Before we jump straight into implementation, I would like to quickly summarise the CSM architecture as well as clarify some technical points that are relevent for finetuning. I would also recommend reading the official blog post, which provides a great description and demo of the model.

Like many contemporary generative audio, image, and video models, Sesame's CSM is an autoregressive transformer which operates in the latent space of a pre-trained autoencoder. In particular, it operates on discrete audio tokens encoded by the Mimi split-RVQ tokenizer. There are two main reasons why this typically works better than using "raw" audio.
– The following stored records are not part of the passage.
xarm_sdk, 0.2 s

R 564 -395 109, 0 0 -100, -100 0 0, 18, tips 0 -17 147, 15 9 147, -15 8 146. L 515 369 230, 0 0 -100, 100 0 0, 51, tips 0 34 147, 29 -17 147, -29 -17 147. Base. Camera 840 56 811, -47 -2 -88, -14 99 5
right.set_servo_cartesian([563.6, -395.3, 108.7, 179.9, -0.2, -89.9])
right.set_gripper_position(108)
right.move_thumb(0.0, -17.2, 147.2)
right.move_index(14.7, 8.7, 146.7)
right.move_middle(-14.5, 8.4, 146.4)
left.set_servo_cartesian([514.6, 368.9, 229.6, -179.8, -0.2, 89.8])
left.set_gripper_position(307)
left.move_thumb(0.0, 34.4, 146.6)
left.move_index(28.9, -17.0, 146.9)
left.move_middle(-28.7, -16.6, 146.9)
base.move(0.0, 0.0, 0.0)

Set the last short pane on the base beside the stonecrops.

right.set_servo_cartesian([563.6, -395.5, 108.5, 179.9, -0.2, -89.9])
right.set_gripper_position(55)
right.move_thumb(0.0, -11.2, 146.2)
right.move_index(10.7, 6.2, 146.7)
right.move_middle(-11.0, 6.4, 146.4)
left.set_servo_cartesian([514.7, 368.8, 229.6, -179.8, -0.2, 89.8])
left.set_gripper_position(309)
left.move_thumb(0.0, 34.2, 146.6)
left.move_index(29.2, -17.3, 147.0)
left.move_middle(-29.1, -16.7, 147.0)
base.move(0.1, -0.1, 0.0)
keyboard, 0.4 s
Firstly, only a small fraction of raw audio content is actually perceptable to humans whilst the rest is noise. Discrete audio tokenizers like Mimi are very good at retaining just the perceptable signal, which allows the generative model to focus purely on what "matters". Secondly, autoregressive transformers generally work better on discrete inputs; there is just something special about cross entropy loss!
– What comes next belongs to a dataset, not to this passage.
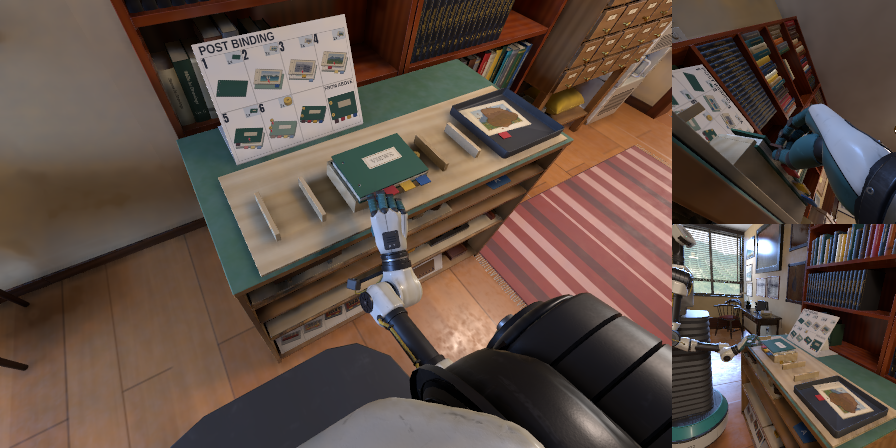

Text is tokenized by the Llama tokenizer, and the speaker information is incorporated by prepending a speaker ID to the text, prior to tokenization. For instance, "[3]I am so hungry right now" would correspond to speech by speaker 3.

Mimi audio tokenizer

We don't really need to understand Mimi in depth as we will be using the pretrained model as-is (so feel free to skip this section), but to quickly summarise:

  • An encoder splits the audio signal into frames, passes each frame through a convolutional neural network and a transformer to produce a continuous latent vector for each frame.
  • The latent vector is quantized using split residual vector quantization, which works by quantizing the raw latent vector with a semantic VQ codebook and iteratively quantizing the residual error from each previous quantization step with a multi-level RVQ. The semantic codebook is trained with a cosine similarity loss against WavLM embeddings to capture phonetic information, while the RVQ codebooks capture acoustic details. This split architecture allows better separation of semantic and acoustic information compared to standard RVQ. Read more about RVQ here and split-RVQ in the official paper.
  • The decoder passes the RVQ tokens through an inverse quanitzation process, then a transformer and CNN to reconstruct the audio waveform.
Mimi

Schematic of the Mimi split-RVQ tokenizer architecture.

CSM-1B architecture

Sesame trained 3 models (CSM-1B, CSM-3B, CSM-8B) but only open-sourced their smallest: the CSM-1B. Though this is likely not the model used for their impressive demos, it is still a very strong TTS model. CSM-1B consists of a 1B transformer backbone and 100M transformer decoder, both of which are variants of the Llama architecture. The input to the backbone is interleaved audio and text tokens. I highly suspect that the motivation for this is that Sesame wanted their model to sound really conversational, so they would have trained on a large amount of conversational data and each training example might look something like:

["[1]Hey, how's it going?", audio_from_speaker_1, "[5]Going well thanks, you?", audio_from_speaker_5]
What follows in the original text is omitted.